Era una tecnica evidentemente collaudata e ingegnosa quella messa in atto dalla coppia che operava in concorso. Mentre lui, dopo averle prelevate dal bancale originario, provvedeva a staccare le etichette antitaccheggio delle bottiglie, che venivano lasciate tra gli scaffali del settore per gli animali domestici – ritenuto più sicuro perché appartato e meno frequentato – lei, subito dopo, giungeva sul posto per nasconderle in una capiente borsa rossa.

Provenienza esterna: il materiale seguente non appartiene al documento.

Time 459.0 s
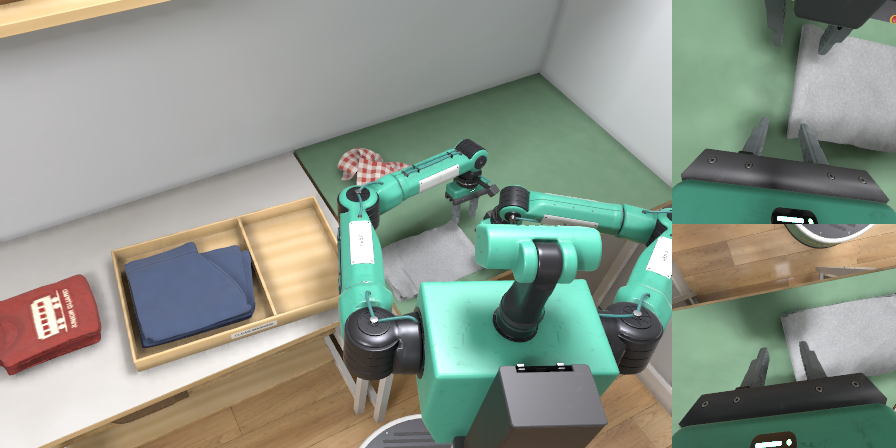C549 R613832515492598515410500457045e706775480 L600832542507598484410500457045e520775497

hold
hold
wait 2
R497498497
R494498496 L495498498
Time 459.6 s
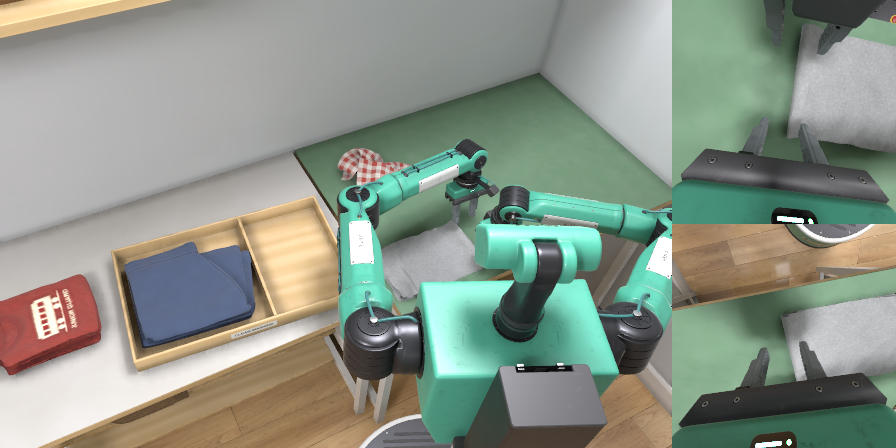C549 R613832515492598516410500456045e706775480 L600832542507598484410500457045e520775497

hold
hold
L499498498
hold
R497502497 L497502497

Ed è stata proprio questa borsa così caratteristica, insieme ad altri elementi come il tatuaggio sulla spalla e alcuni bracciali al polso e alle caviglie, a consentire agli agenti della Squadra di polizia Giudiziaria del Comando di polizia Locale di Rimini di individuarla, nonostante le mascherine anticovid ne nascondessero i lineamenti, e procedere così al fermo della ragazza e alla successiva denuncia per furto aggravato in concorso e continuato.

Il 16 agosto, quando il legale rappresentante del supermercato aveva sporto denuncia in procura, consegnando le registrazioni delle telecamere di sorveglianza che immortalavano momento per momento il furto, veniva infatti segnalata direttamente al responsabile della Squadra di polizia giudiziaria che la ragazza era ancora in azione. Individuata poco distante nel parco dopo averla seguita, con l’ausilio degli agenti del Reparto mobile chiamati a rinforzo, la 24enne veniva fermata per poi essere identificata e denunciata. Recuperate anche le bottiglie di amaro rubate, ancora una volta nascoste nella borsa.

Dalle prime informazioni raccolte è emerso che gli alcolici venivano venduti sottobanco a pochi euro ai titolari di alcuni minimarket cittadini su cui la polizia Locale riminese sta compiendo indagini per giungere alla loro identificazione e alla successiva denuncia per ricettazione.